Anglophone Histories: a Departmental Colloquium

April 18, 2014

Friday, April 18, 2014 - 11:00 a.m. - 5:30 p.m

This is a cross-period colloquium in which the English department as a whole aims to initiate an informal but vigorous conversation about our collective stake in the cultural history of the English language. There will be 3 panel sessions beginning mid-morning and extending throughout the day:

 

11:00 a.m. - 12:30 p.m.

Panel 1 “What is Anglophone?” will discuss the way ‘English’ works as a code, a cultural and geographic modifier, and as a way of defining objects of study;

 

Chair: Inderpal Grewal

Ardis Butterfield Anglo-French Jargon”

Shital Pravinchandra “What is Anglophone in South Asia?”
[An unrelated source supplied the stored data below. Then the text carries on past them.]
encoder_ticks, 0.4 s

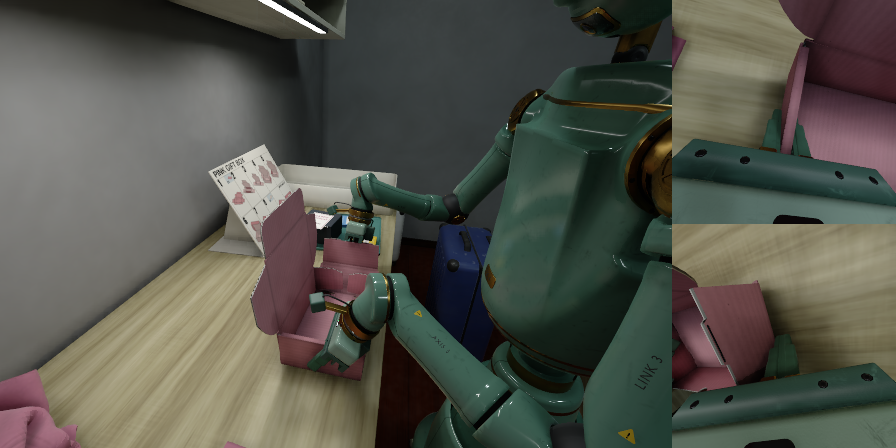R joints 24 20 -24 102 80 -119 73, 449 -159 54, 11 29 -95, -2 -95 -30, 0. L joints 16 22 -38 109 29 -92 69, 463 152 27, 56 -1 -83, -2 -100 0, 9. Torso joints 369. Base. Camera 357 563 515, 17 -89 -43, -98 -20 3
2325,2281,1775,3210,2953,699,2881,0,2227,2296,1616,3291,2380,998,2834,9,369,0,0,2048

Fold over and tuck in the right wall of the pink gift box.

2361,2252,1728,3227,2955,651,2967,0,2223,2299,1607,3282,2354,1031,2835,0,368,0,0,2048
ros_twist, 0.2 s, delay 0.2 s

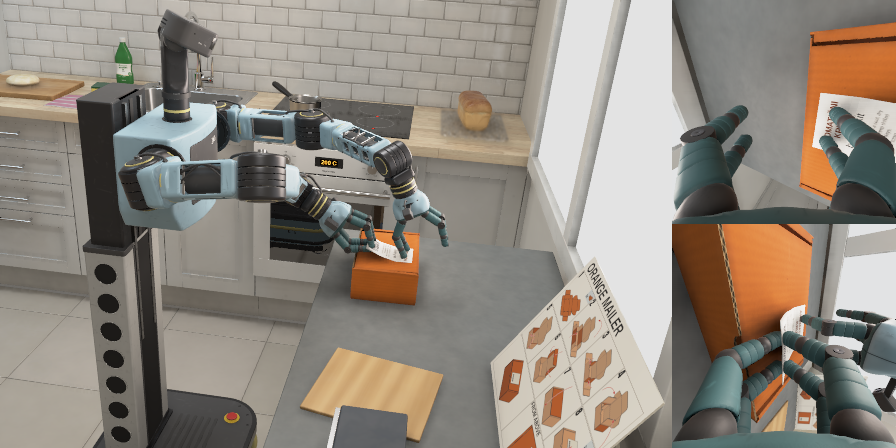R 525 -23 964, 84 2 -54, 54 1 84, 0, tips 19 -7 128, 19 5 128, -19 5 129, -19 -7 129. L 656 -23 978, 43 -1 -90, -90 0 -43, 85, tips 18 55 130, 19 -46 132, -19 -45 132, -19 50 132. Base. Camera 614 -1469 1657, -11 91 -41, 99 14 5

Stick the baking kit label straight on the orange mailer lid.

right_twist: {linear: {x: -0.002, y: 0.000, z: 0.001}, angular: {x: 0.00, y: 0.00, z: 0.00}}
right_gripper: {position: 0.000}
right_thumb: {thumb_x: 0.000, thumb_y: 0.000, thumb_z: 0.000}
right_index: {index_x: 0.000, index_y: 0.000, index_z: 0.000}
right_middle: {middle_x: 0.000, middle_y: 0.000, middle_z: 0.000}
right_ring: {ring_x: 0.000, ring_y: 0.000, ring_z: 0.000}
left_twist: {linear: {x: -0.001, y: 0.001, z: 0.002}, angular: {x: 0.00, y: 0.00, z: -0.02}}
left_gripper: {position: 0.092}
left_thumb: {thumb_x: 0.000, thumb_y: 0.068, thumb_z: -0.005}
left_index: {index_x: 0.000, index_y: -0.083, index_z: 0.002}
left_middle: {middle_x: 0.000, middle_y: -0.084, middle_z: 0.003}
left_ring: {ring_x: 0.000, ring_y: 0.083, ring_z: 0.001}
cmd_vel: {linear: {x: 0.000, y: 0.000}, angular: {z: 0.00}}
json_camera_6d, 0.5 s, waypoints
John Williams “Translation, Dissolution, and Linguistic Colonization in Hollywood Film”

 

Lunch Break: 12:30 – 2:00

 

2:00 – 3:00 p.m.

Panel 2 “What is vernacular?” will localise and domesticate the discussion, looking at ways within ‘English’ of communicating, expressing and analyzing register, class, race, gender

 

Chair: Birgit Rasmussen

Caleb Smith “The Incendiary Text and the Curse of Slavery” 

Katie Trumpener “On Irish Bulls and Canadian Intonation: Usage in Cultural (and Colonial) Context”

Ian Cornelius “Choosing the vernacular in medieval England”

 

Tea Break: 3:30 – 4:00

 

4:00 – 5:30 p.m.

Panel 3 “Then what is literature?” will take the further direction of thinking about value, the literary, poetry, genre, community, and nation, drawing on the discussion generated by the questions posed in Panels 1 and 2.

 

Chair: Emily Greenwood

Cathy Nicholson“Vernacular English Literature: Oxymoron, Catachresis, Tautology”

Stefanie Markovits “Peas and Poetry, or, The Limits of Literary Language”

Anthony Reed “Poetry as Unsaying” 

 

Colleagues from other language and literature departments, including American Studies, Comparative Literature, Classics, French, Asian, African and Caribbean Literature  (several of whom have kindly agreed to chair the sessions) are warmly welcome to attend, along with any interested graduate students.